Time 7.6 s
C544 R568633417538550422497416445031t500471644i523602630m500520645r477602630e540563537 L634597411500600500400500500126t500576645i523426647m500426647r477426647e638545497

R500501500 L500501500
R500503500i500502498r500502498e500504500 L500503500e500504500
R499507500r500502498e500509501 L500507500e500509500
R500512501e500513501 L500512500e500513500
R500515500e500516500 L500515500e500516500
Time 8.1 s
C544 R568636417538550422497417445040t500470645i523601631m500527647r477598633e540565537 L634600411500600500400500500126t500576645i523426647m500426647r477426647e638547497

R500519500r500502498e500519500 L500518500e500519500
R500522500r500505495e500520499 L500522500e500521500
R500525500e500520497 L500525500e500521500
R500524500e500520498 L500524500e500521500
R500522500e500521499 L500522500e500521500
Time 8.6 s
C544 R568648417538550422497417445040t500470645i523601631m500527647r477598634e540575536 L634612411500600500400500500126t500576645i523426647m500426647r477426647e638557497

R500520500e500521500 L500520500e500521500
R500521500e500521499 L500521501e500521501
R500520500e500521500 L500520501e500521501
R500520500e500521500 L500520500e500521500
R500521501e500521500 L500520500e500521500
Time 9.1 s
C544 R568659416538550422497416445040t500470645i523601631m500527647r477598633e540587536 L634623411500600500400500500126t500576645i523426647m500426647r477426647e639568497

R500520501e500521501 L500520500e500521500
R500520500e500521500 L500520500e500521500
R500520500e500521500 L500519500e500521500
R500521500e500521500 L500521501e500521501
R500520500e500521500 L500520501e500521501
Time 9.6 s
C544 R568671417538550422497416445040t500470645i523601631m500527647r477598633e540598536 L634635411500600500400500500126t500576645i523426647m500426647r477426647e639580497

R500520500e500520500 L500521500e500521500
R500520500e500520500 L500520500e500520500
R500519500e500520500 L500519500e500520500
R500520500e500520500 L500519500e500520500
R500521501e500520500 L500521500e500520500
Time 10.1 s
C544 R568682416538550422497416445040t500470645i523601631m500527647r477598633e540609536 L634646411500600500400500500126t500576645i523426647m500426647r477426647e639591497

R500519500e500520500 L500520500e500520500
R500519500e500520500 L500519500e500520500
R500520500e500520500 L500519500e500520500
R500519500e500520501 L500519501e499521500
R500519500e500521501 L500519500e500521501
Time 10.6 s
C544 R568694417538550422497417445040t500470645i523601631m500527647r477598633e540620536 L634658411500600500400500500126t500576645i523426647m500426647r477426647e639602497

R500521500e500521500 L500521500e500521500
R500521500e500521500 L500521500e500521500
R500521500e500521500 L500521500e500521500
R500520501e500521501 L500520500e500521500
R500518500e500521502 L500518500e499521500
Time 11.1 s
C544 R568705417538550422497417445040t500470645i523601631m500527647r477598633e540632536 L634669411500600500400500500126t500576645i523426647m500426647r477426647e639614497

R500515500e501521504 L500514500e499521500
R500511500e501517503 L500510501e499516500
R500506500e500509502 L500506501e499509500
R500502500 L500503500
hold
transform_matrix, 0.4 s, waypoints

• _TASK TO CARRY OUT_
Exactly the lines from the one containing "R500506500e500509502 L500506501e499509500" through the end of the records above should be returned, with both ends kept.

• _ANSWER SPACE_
R500506500e500509502 L500506501e499509500
R500502500 L500503500
hold
transform_matrix, 0.4 s, waypoints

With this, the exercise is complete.